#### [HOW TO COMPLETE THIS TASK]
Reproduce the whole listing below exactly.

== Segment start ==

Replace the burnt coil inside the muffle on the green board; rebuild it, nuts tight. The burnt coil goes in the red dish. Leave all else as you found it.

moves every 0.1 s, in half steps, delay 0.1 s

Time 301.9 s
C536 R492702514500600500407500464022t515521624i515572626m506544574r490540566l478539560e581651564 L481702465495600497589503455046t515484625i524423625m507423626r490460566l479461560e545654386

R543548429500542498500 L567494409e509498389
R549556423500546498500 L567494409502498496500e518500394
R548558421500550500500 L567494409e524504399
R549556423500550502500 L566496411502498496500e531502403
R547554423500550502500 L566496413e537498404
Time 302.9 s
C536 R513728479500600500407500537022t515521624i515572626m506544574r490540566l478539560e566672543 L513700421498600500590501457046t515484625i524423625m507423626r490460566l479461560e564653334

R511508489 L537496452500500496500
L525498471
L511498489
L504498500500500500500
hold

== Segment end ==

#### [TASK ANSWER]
Replace the burnt coil inside the muffle on the green board; rebuild it, nuts tight. The burnt coil goes in the red dish. Leave all else as you found it.

moves every 0.1 s, in half steps, delay 0.1 s

Time 301.9 s
C536 R492702514500600500407500464022t515521624i515572626m506544574r490540566l478539560e581651564 L481702465495600497589503455046t515484625i524423625m507423626r490460566l479461560e545654386

R543548429500542498500 L567494409e509498389
R549556423500546498500 L567494409502498496500e518500394
R548558421500550500500 L567494409e524504399
R549556423500550502500 L566496411502498496500e531502403
R547554423500550502500 L566496413e537498404
Time 302.9 s
C536 R513728479500600500407500537022t515521624i515572626m506544574r490540566l478539560e566672543 L513700421498600500590501457046t515484625i524423625m507423626r490460566l479461560e564653334

R511508489 L537496452500500496500
L525498471
L511498489
L504498500500500500500
hold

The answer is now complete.